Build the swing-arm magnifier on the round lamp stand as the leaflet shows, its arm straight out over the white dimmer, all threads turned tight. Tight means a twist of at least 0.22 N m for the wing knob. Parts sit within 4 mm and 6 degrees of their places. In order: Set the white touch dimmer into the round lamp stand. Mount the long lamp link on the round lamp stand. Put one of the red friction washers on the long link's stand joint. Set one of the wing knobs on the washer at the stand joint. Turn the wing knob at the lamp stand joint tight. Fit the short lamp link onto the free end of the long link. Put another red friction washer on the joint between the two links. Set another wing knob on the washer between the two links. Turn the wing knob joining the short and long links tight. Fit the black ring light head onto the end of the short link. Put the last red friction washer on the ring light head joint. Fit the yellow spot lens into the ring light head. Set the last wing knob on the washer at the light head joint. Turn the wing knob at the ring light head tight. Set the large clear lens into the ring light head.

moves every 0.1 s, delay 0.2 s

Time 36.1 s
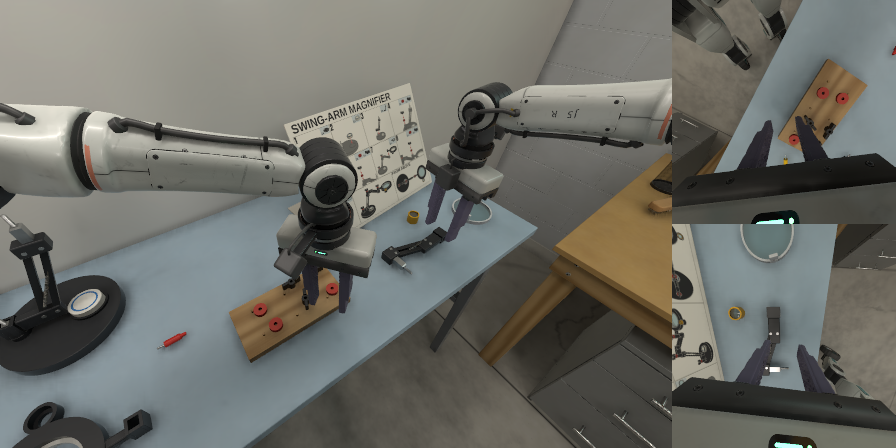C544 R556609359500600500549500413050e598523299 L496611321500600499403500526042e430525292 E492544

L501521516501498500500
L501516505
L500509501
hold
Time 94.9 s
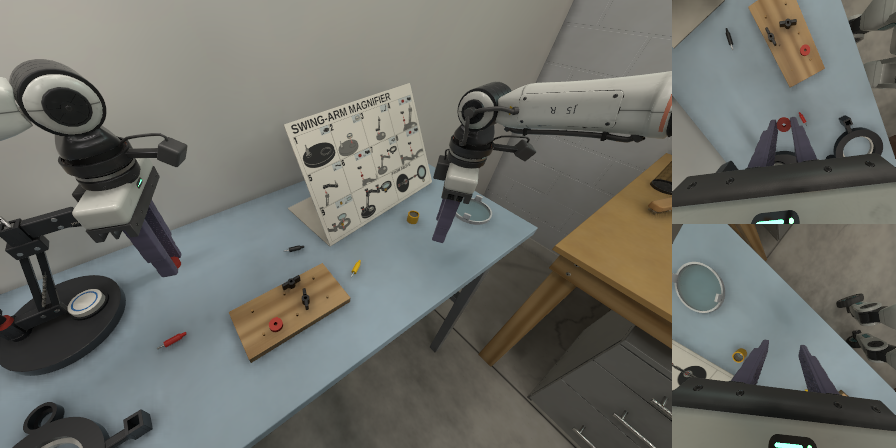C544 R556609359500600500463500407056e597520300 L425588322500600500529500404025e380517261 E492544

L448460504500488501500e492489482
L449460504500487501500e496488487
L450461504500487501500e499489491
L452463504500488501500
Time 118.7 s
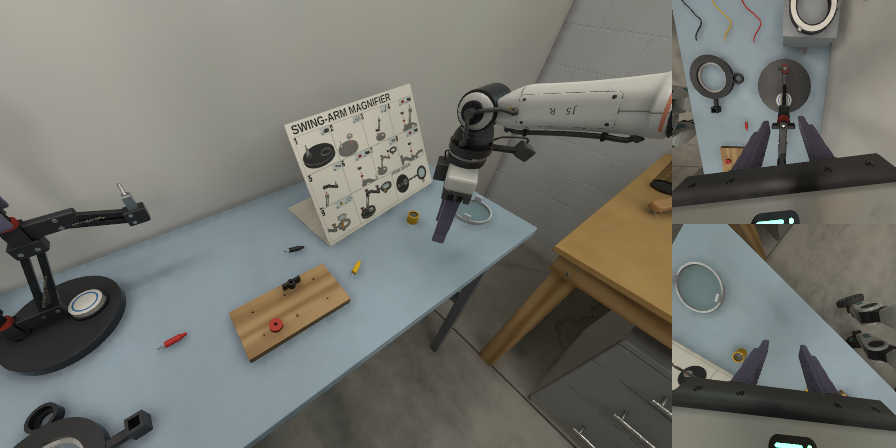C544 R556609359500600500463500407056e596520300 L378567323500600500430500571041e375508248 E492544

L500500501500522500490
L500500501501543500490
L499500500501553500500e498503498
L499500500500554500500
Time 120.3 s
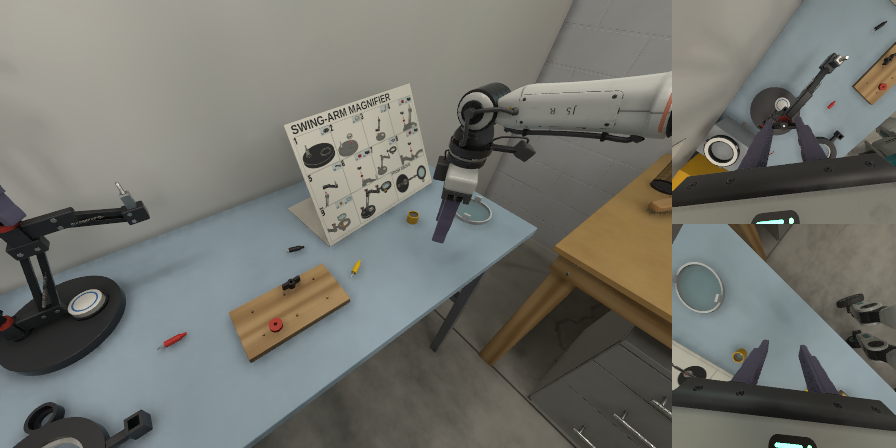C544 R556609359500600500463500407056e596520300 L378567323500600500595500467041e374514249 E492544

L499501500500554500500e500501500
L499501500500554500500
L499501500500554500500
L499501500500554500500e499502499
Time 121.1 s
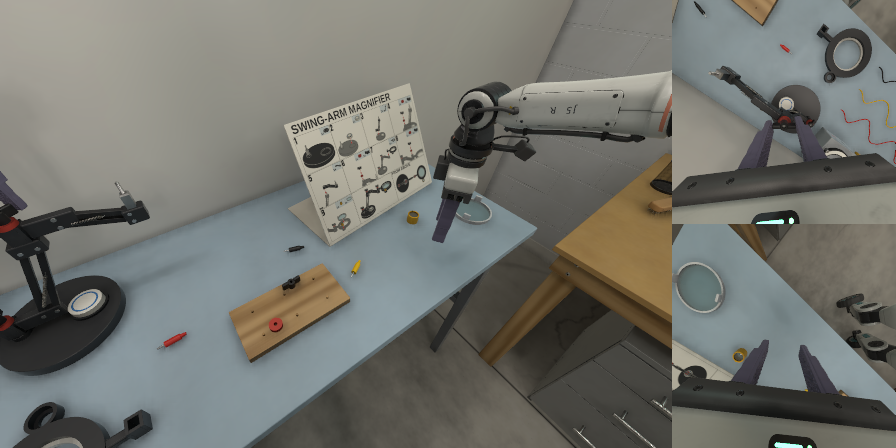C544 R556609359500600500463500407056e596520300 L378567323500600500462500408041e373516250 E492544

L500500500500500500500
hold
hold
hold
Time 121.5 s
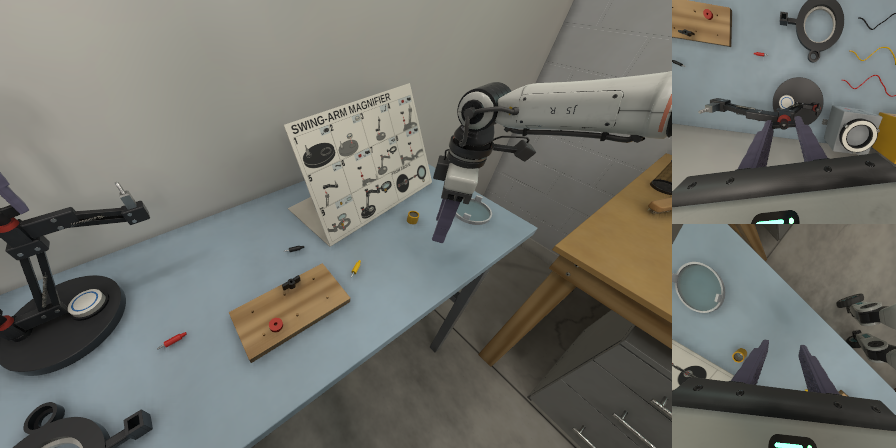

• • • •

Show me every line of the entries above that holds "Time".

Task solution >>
Time 36.1 s
Time 94.9 s
Time 118.7 s
Time 120.3 s
Time 121.1 s
Time 121.5 s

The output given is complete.